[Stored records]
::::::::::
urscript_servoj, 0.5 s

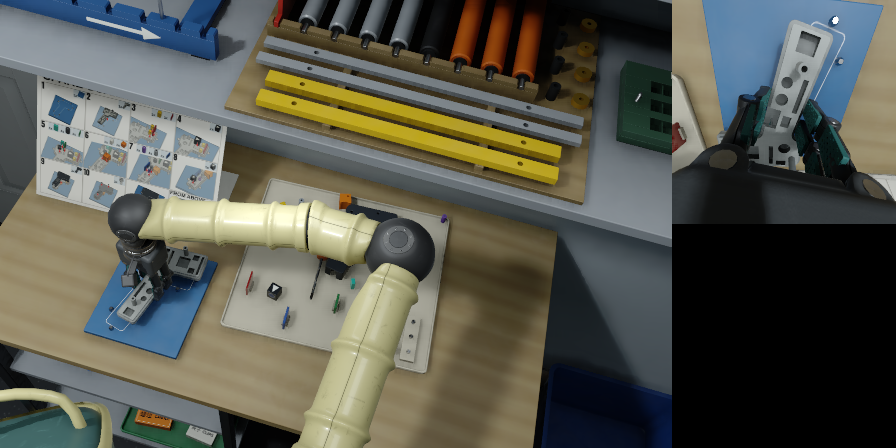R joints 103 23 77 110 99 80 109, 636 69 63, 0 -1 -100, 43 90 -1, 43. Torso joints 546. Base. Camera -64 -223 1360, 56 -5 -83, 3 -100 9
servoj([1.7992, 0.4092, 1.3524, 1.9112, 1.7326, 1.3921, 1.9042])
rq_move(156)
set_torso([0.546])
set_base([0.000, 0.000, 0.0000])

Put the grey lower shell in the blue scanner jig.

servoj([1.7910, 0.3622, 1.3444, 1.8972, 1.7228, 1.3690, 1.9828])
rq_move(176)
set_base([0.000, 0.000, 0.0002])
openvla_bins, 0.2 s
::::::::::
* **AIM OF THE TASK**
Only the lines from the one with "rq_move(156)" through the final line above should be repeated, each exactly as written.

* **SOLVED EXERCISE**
rq_move(156)
set_torso([0.546])
set_base([0.000, 0.000, 0.0000])

Put the grey lower shell in the blue scanner jig.

servoj([1.7910, 0.3622, 1.3444, 1.8972, 1.7228, 1.3690, 1.9828])
rq_move(176)
set_base([0.000, 0.000, 0.0002])
openvla_bins, 0.2 s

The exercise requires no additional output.